Boris Johnson démissionne du parlement après avoir été reconnu coupable de mentir sur les fêtes tenues durant la pandémie

La démission de l'ancien Premier ministre Boris Johnson du Parlement le 9 juin est une étape importante dans la virulente guerre de factions au sein d'un gouvernement conservateur détesté.

La cause immédiate de la démission de Johnson a été la conclusion à laquelle est parvenue une enquête de la Commission des privilèges parlementaires, composée de sept députés, sur la tenue de fêtes illégales au Parlement et, à mesure que le scandale se développait, également à la résidence de campagne de Johnson, Checkers, durant les confinements de la pandémie.

Boris Johnson quitte sa maison de Londres, le mercredi 22 mars 2023. L'ex-Premier ministre britannique a été interrogé mercredi 7 juin par un comité de législateurs sur la question de savoir s'il avait induit le Parlement en erreur au sujet des fêtes illégales dans les bâtiments gouvernementaux pendant la pandémie de coronavirus. [AP Photo/Alberto Pezzali]
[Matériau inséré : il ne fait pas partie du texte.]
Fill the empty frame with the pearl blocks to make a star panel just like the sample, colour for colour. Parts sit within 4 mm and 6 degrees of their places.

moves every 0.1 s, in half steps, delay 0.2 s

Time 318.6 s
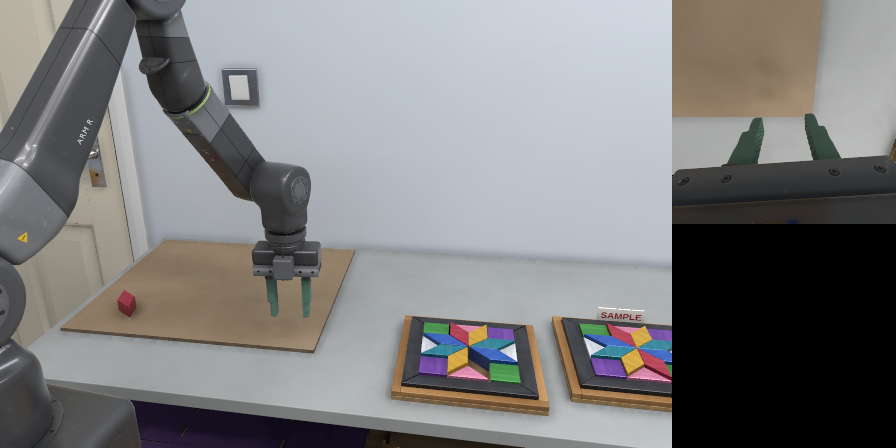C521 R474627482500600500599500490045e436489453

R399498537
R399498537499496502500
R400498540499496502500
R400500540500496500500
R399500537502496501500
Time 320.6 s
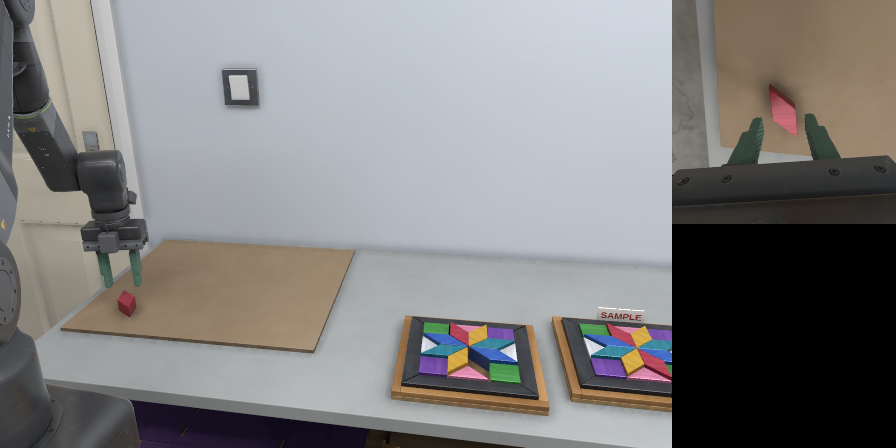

La commission parlementaire, dirigée par Harriet Harman du Parti travailliste mais avec une majorité de quatre députés conservateurs, a conclu que Johnson avait fait des déclarations inexactes au point d’être irresponsables et avait délibérément menti aux députés lors du scandale du «Partygate» ; ceci, aggravé par des affirmations inexactes faites sous serment lorsqu'il a été interrogé par la commission. L'outrage délibéré au Parlement signifiait que la commission recommanderait plus que la suspension de 10 jours requise et déclencherait une élection pour le siège parlementaire de Johnson dans une circonscription très contestée pouvant forcer la tenue d’une élection partielle.

Johnson a eu accès au rapport de la commission à l'avance par l'intermédiaire de ses avocats. On lui a dit séparément que le gouvernement ne demanderait pas aux députés conservateurs de voter contre les sanctions recommandées par la commission. Johnson avait également conclu un accord avec le Premier ministre Rishi Sunak pour approuver sa liste d’honneur de démission, récompensant ses alliés dans le scandale du « Partygate » et plus de 40 de ses plus proches collaborateurs.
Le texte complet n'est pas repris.